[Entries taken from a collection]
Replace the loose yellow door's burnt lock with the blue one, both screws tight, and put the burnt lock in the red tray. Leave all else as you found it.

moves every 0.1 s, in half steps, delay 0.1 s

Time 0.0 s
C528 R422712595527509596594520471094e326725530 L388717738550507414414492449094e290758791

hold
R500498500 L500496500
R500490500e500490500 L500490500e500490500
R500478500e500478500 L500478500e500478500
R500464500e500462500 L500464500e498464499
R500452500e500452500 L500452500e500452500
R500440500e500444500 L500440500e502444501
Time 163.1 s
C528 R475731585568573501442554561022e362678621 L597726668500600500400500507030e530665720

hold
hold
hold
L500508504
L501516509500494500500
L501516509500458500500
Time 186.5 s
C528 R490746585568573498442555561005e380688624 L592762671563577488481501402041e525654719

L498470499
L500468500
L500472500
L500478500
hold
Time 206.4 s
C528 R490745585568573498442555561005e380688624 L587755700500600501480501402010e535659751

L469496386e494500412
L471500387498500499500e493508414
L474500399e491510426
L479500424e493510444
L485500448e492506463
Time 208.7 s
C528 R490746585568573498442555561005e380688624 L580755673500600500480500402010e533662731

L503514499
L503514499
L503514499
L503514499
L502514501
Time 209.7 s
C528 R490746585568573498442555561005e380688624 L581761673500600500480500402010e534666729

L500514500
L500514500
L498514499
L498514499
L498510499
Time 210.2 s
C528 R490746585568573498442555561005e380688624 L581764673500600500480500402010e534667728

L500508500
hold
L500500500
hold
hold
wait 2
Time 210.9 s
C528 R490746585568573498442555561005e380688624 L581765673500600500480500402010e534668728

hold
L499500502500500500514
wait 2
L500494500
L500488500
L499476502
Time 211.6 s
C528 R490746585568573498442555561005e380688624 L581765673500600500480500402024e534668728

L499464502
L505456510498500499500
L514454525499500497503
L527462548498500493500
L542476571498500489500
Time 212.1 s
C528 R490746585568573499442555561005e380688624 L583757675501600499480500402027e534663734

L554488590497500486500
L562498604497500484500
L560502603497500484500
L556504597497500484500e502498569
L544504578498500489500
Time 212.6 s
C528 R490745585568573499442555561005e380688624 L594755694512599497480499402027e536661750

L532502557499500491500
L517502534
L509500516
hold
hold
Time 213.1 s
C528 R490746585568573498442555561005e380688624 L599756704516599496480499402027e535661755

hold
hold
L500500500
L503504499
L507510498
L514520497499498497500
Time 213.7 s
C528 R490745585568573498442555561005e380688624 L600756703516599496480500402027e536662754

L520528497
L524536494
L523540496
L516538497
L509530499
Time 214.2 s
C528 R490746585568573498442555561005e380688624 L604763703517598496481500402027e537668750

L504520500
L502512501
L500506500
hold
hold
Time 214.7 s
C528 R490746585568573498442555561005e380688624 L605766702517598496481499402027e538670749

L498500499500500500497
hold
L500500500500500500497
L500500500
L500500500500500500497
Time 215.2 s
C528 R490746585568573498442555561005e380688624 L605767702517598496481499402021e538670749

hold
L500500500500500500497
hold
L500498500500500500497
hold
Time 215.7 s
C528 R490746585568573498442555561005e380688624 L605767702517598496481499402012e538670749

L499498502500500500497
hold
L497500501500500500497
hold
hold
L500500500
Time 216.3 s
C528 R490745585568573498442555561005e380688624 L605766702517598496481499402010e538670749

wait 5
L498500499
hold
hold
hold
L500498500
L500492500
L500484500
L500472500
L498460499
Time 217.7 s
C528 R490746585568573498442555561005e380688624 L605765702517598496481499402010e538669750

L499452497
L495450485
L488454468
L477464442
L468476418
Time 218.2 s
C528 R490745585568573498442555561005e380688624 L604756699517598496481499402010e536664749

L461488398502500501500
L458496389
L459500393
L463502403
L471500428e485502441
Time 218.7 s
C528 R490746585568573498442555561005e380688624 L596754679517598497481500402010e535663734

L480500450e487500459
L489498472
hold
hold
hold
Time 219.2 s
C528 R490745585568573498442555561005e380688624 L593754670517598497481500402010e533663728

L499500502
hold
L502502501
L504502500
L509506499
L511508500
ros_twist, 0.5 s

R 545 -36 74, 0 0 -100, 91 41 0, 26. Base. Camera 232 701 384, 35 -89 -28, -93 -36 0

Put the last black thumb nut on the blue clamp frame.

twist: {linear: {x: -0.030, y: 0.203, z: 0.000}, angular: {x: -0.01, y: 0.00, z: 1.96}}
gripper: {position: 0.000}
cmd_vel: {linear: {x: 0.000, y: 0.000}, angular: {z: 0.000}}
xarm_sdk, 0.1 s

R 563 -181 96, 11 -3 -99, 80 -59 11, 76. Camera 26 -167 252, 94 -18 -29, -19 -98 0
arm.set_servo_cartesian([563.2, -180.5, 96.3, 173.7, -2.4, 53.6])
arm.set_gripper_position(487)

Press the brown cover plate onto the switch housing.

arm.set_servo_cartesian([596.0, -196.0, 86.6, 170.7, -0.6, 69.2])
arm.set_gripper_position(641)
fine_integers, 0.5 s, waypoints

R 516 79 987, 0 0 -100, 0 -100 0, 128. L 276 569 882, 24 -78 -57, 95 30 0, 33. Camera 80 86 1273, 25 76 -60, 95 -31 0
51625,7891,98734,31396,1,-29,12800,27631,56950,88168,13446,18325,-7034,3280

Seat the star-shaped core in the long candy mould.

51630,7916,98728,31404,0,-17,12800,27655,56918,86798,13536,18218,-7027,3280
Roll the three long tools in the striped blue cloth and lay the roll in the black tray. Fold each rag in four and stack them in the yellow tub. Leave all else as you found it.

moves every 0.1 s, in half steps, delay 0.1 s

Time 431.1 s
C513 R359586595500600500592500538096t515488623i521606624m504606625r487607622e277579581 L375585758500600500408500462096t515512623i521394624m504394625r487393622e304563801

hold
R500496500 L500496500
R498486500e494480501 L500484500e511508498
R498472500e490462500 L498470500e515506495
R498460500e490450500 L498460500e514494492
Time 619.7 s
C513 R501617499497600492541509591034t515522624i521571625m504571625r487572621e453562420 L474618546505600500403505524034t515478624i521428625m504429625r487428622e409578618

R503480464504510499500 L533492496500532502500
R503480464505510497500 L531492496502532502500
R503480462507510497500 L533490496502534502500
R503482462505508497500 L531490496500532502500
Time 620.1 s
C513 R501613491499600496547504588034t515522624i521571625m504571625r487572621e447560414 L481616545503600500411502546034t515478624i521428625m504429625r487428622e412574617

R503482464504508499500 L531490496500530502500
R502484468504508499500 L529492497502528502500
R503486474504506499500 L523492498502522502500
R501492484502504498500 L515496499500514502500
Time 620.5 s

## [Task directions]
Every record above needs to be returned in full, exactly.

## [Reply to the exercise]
Replace the loose yellow door's burnt lock with the blue one, both screws tight, and put the burnt lock in the red tray. Leave all else as you found it.

moves every 0.1 s, in half steps, delay 0.1 s

Time 0.0 s
C528 R422712595527509596594520471094e326725530 L388717738550507414414492449094e290758791

hold
R500498500 L500496500
R500490500e500490500 L500490500e500490500
R500478500e500478500 L500478500e500478500
R500464500e500462500 L500464500e498464499
R500452500e500452500 L500452500e500452500
R500440500e500444500 L500440500e502444501
Time 163.1 s
C528 R475731585568573501442554561022e362678621 L597726668500600500400500507030e530665720

hold
hold
hold
L500508504
L501516509500494500500
L501516509500458500500
Time 186.5 s
C528 R490746585568573498442555561005e380688624 L592762671563577488481501402041e525654719

L498470499
L500468500
L500472500
L500478500
hold
Time 206.4 s
C528 R490745585568573498442555561005e380688624 L587755700500600501480501402010e535659751

L469496386e494500412
L471500387498500499500e493508414
L474500399e491510426
L479500424e493510444
L485500448e492506463
Time 208.7 s
C528 R490746585568573498442555561005e380688624 L580755673500600500480500402010e533662731

L503514499
L503514499
L503514499
L503514499
L502514501
Time 209.7 s
C528 R490746585568573498442555561005e380688624 L581761673500600500480500402010e534666729

L500514500
L500514500
L498514499
L498514499
L498510499
Time 210.2 s
C528 R490746585568573498442555561005e380688624 L581764673500600500480500402010e534667728

L500508500
hold
L500500500
hold
hold
wait 2
Time 210.9 s
C528 R490746585568573498442555561005e380688624 L581765673500600500480500402010e534668728

hold
L499500502500500500514
wait 2
L500494500
L500488500
L499476502
Time 211.6 s
C528 R490746585568573498442555561005e380688624 L581765673500600500480500402024e534668728

L499464502
L505456510498500499500
L514454525499500497503
L527462548498500493500
L542476571498500489500
Time 212.1 s
C528 R490746585568573499442555561005e380688624 L583757675501600499480500402027e534663734

L554488590497500486500
L562498604497500484500
L560502603497500484500
L556504597497500484500e502498569
L544504578498500489500
Time 212.6 s
C528 R490745585568573499442555561005e380688624 L594755694512599497480499402027e536661750

L532502557499500491500
L517502534
L509500516
hold
hold
Time 213.1 s
C528 R490746585568573498442555561005e380688624 L599756704516599496480499402027e535661755

hold
hold
L500500500
L503504499
L507510498
L514520497499498497500
Time 213.7 s
C528 R490745585568573498442555561005e380688624 L600756703516599496480500402027e536662754

L520528497
L524536494
L523540496
L516538497
L509530499
Time 214.2 s
C528 R490746585568573498442555561005e380688624 L604763703517598496481500402027e537668750

L504520500
L502512501
L500506500
hold
hold
Time 214.7 s
C528 R490746585568573498442555561005e380688624 L605766702517598496481499402027e538670749

L498500499500500500497
hold
L500500500500500500497
L500500500
L500500500500500500497
Time 215.2 s
C528 R490746585568573498442555561005e380688624 L605767702517598496481499402021e538670749

hold
L500500500500500500497
hold
L500498500500500500497
hold
Time 215.7 s
C528 R490746585568573498442555561005e380688624 L605767702517598496481499402012e538670749

L499498502500500500497
hold
L497500501500500500497
hold
hold
L500500500
Time 216.3 s
C528 R490745585568573498442555561005e380688624 L605766702517598496481499402010e538670749

wait 5
L498500499
hold
hold
hold
L500498500
L500492500
L500484500
L500472500
L498460499
Time 217.7 s
C528 R490746585568573498442555561005e380688624 L605765702517598496481499402010e538669750

L499452497
L495450485
L488454468
L477464442
L468476418
Time 218.2 s
C528 R490745585568573498442555561005e380688624 L604756699517598496481499402010e536664749

L461488398502500501500
L458496389
L459500393
L463502403
L471500428e485502441
Time 218.7 s
C528 R490746585568573498442555561005e380688624 L596754679517598497481500402010e535663734

L480500450e487500459
L489498472
hold
hold
hold
Time 219.2 s
C528 R490745585568573498442555561005e380688624 L593754670517598497481500402010e533663728

L499500502
hold
L502502501
L504502500
L509506499
L511508500
ros_twist, 0.5 s

R 545 -36 74, 0 0 -100, 91 41 0, 26. Base. Camera 232 701 384, 35 -89 -28, -93 -36 0

Put the last black thumb nut on the blue clamp frame.

twist: {linear: {x: -0.030, y: 0.203, z: 0.000}, angular: {x: -0.01, y: 0.00, z: 1.96}}
gripper: {position: 0.000}
cmd_vel: {linear: {x: 0.000, y: 0.000}, angular: {z: 0.000}}
xarm_sdk, 0.1 s

R 563 -181 96, 11 -3 -99, 80 -59 11, 76. Camera 26 -167 252, 94 -18 -29, -19 -98 0
arm.set_servo_cartesian([563.2, -180.5, 96.3, 173.7, -2.4, 53.6])
arm.set_gripper_position(487)

Press the brown cover plate onto the switch housing.

arm.set_servo_cartesian([596.0, -196.0, 86.6, 170.7, -0.6, 69.2])
arm.set_gripper_position(641)
fine_integers, 0.5 s, waypoints

R 516 79 987, 0 0 -100, 0 -100 0, 128. L 276 569 882, 24 -78 -57, 95 30 0, 33. Camera 80 86 1273, 25 76 -60, 95 -31 0
51625,7891,98734,31396,1,-29,12800,27631,56950,88168,13446,18325,-7034,3280

Seat the star-shaped core in the long candy mould.

51630,7916,98728,31404,0,-17,12800,27655,56918,86798,13536,18218,-7027,3280
Roll the three long tools in the striped blue cloth and lay the roll in the black tray. Fold each rag in four and stack them in the yellow tub. Leave all else as you found it.

moves every 0.1 s, in half steps, delay 0.1 s

Time 431.1 s
C513 R359586595500600500592500538096t515488623i521606624m504606625r487607622e277579581 L375585758500600500408500462096t515512623i521394624m504394625r487393622e304563801

hold
R500496500 L500496500
R498486500e494480501 L500484500e511508498
R498472500e490462500 L498470500e515506495
R498460500e490450500 L498460500e514494492
Time 619.7 s
C513 R501617499497600492541509591034t515522624i521571625m504571625r487572621e453562420 L474618546505600500403505524034t515478624i521428625m504429625r487428622e409578618

R503480464504510499500 L533492496500532502500
R503480464505510497500 L531492496502532502500
R503480462507510497500 L533490496502534502500
R503482462505508497500 L531490496500532502500
Time 620.1 s
C513 R501613491499600496547504588034t515522624i521571625m504571625r487572621e447560414 L481616545503600500411502546034t515478624i521428625m504429625r487428622e412574617

R503482464504508499500 L531490496500530502500
R502484468504508499500 L529492497502528502500
R503486474504506499500 L523492498502522502500
R501492484502504498500 L515496499500514502500
Time 620.5 s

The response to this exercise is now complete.